River’s eyes were shining in the candlelight. Her fingers squeezed mine.
I squeezed hers. My voice wavered a bit as I continued, but I no longer cared. “The only I title I care about now is the title of having the gentlest touch on a Sunday morning, the title of bringing you the best pancakes in bed. Of making you the richest chicken soup when you’re sick and cracking the lamest jokes when you’re sad. I want the title of best shoulder to cry on, best lover, best dance partner in the rain.”
A tear ran down River’s cheek as she laughed. She quickly caught it and smiled down at me.
“The only title I want now…” I paused as I held out the vintage ring I’d bought for River in Dublin, “…is the title of husband.”

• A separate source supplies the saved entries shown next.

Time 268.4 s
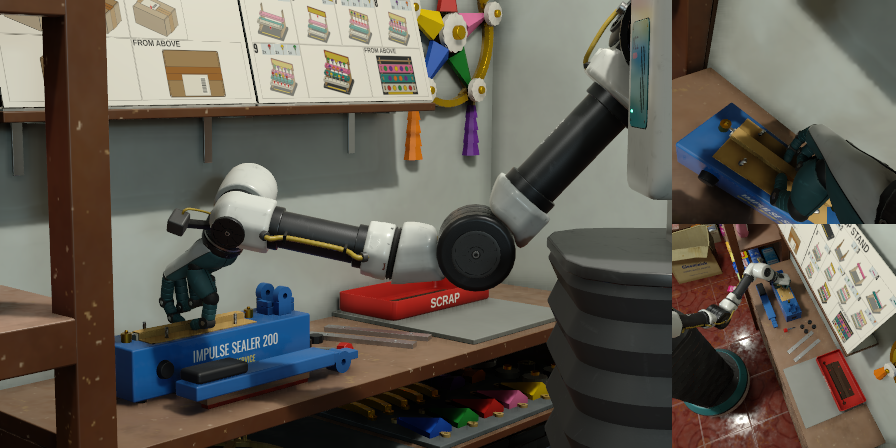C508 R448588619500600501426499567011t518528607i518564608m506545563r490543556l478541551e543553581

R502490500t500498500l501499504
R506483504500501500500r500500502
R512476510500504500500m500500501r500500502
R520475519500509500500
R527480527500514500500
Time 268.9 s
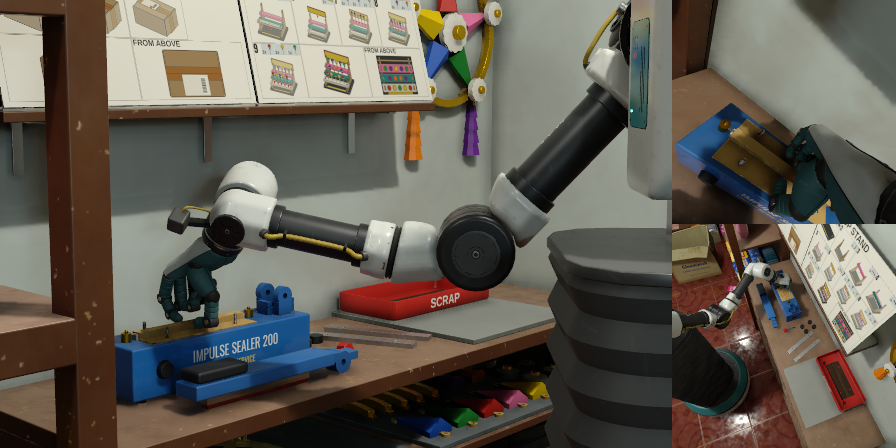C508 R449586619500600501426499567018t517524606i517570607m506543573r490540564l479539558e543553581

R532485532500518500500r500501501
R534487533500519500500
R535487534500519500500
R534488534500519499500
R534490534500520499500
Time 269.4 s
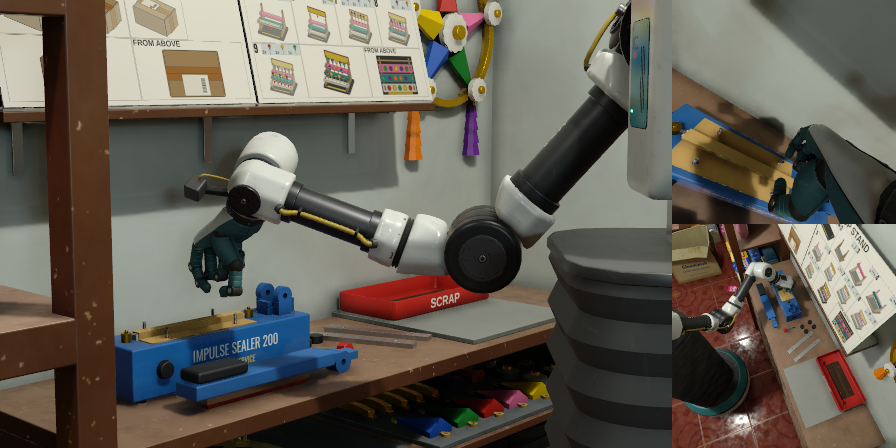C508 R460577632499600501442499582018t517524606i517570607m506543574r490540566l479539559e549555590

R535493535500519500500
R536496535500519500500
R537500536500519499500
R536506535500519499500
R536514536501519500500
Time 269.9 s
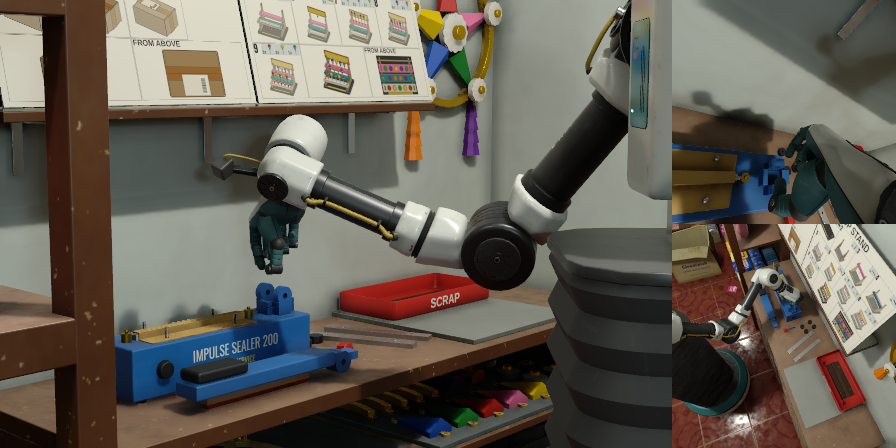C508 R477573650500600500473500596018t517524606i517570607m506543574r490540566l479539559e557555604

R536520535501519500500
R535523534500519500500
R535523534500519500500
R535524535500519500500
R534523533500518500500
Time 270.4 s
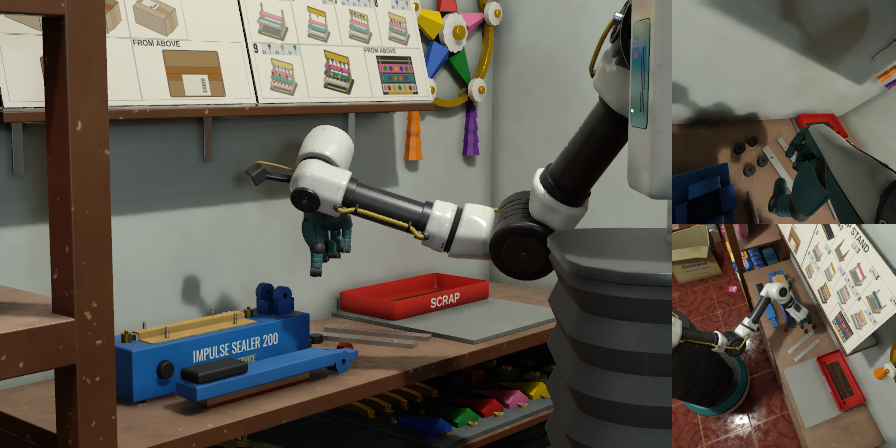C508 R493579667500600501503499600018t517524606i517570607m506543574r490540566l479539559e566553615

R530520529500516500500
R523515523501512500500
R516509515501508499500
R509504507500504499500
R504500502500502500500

I breathed in deeply for the first time in a long time, because I was finally free.
“Marry me?”
Epilogue
River
Several years later…
“Declan! Declan, over here!”
The bright flash of lights from the line of cameras blinded me, but Declan’s arm around me comforted me like nothing ever could. I smiled up at him and laid my hand on his baby-blue sweatshirt; we were long past dressing up in constricting suits and skin-tight dresses for public events. I was wearing a tulle skirt painted with wildflowers local to Ireland that I found in the same vintage store where Declan bought the ring I wore on my left hand. We promised each other to always be ourselves and ourselves alone…the world be damned.